0

Bontedance introduces seed formula: a proof of advanced formal reasoning systems for automatic mathematical theorems

LLM shows significant improvements in mathematical reasoning by extending through natural language, thus achieving performance improvements in benchmarks such as math and AIME on the benchmark. However, reinforced learning (RL) used to train these models faces a challenge: validating the correctness of natural language proofs is very difficult and requires careful manual examination of each reasoning step. This limits the application of RL in training mathematical theorem models. While formal languages like Lean provide automatic correctness verification, current LLM formal abandoners face their limitations. Level Predators generate code step by step, but require special scaffolding and lack advanced inference capabilities.

The Bontedance seed team introduced the seed prover, a lemma-based all-round reasoning model. It uses lean feedback, previously established lemma and self- and self-summerization to iterate iteratively. Seed abandoners adopted three specialized test time reasoning strategies, allowing in-depth and extensive inference methods to solve IMO-level competition problems. Its main innovation is the use of lemma style proof as its core approach, placing lemma at the center of the reasoning process rather than relying on traditional step-by-step or comprehensive generative approaches. Furthermore, this paper introduces seed geometry, a complementary geometric reasoning engine that overcomes Lean’s limitations in handling geometric support.

For interaction between seed por and lean, multi-stage multitasking RL based on VAPO is used. Training datasets combine open source datasets with internal form issues, using suggestionists to create simpler variants of difficult tasks. It does not include the problem of over 25% proof rate being too simple. The backend of seed geometry supports large-scale problems, with more than 230 million unique problems identified in 7 days, and the search efficiency is eight times higher. A separate strategy and value model was trained, although extensive testing showed that value models could degrade performance due to estimation errors. As a result, step-by-step generation with beam search is adopted in the distributed setup.

Seed prover achieves the latest results in multiple mathematical benchmarks. For IMO 2025, seed parabolic completely solves 5 of the 6 problems, seed geometry can solve problem 2 immediately, and use various reasoning settings to solve the proof of the remaining problems. On past IMO issues, it proved that 121 out of 155 tasks achieved a success rate of 78.1% on all difficulty levels. Performance decomposition showed good results across problem categories: 47 out of 55 simple questions solved, 47 out of 56 medium questions, 27 out of 44 hard questions, subject-specific success rates, including 72 out of 85 algebras, 42 out of numerical theory, and 72 out of combinatorial science.

On Minif2F, the researchers achieved a proof rate of 99.6% on the validation and test set in the medium setup, solving difficult problems such as IMO 1990 P3. The results of putnambench show that when upgrading from light to medium inference setup, the problem was solved from 201,331 on the 201,331 problem, showing a significant performance jump over previous undergraduate-level mathematical inference systems. Among partners, seed parabolic solves 30 of 100 combinatorial problems, performing better than existing methods, but reveals ongoing challenges in combinatorial reasoning. The researchers achieved 81.8% success on MinictX-V2, showed strong generalization on the competition issue, and outperformed 44.3% of the O4-Mini baseline at PASS@8.

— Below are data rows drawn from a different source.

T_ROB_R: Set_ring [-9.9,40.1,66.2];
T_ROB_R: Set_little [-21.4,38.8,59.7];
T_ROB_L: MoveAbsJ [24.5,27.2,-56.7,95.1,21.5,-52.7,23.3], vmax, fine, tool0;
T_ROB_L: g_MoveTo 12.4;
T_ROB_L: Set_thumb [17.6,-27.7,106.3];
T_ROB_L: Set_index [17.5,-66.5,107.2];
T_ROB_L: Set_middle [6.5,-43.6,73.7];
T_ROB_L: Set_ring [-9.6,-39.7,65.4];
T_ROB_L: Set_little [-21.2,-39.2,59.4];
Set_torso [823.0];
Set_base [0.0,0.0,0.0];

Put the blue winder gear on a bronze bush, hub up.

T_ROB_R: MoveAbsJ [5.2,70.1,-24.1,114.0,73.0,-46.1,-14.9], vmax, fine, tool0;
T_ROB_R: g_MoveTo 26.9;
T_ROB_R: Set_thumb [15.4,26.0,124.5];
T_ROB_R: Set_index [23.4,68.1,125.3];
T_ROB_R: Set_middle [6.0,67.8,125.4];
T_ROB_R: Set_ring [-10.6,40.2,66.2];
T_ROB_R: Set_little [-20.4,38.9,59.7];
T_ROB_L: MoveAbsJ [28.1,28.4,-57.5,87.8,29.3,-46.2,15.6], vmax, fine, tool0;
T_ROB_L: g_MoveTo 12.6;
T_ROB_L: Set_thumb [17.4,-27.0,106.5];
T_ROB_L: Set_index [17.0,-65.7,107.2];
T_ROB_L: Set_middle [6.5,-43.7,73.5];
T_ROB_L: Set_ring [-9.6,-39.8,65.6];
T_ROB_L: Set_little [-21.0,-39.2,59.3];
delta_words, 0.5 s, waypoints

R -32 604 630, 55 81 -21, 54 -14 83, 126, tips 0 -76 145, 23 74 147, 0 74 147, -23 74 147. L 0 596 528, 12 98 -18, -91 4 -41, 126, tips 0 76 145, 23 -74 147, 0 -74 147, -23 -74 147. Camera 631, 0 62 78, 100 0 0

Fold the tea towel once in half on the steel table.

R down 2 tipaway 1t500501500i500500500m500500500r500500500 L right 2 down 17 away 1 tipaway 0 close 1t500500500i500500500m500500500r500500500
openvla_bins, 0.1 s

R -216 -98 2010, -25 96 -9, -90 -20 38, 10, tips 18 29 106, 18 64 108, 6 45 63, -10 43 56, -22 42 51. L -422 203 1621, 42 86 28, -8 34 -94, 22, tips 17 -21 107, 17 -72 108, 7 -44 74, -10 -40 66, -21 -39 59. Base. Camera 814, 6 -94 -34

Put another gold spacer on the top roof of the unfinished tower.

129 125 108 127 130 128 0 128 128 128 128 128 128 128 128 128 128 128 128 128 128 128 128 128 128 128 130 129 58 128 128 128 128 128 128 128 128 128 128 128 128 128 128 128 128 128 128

In short, serial seeds propose seed geometry and seed-sow, two formal reasoning methods that can integrate LLM’s capabilities. Seed geometry provides accelerated validation and enhanced search mechanisms, while seed training utilizes iteratively sophisticated and complex test-time reasoning strategies. The implementation of 5 of the 6 problems in IMO 2025 shows the practical efficacy of these methods in solving elite math competitions. Adopting formal languages like Lean provides quick proof verification, is more cost-effective than human experts, and is more reliable than LLM-based judges. Future research will focus on combining formal systems with LLM to solve open conjectures.


Check Paper and Github page. Check out ours anytime Tutorials, codes and notebooks for github pages. Also, please stay tuned for us twitter And don’t forget to join us 100K+ ml reddit And subscribe Our newsletter.


Sajjad Ansari is a final year undergraduate student from IIT Kharagpur. As a technology enthusiast, he delves into the practical application of AI, focusing on understanding AI technology and its real-world impact. He aims to express complex AI concepts in a clear and easy way.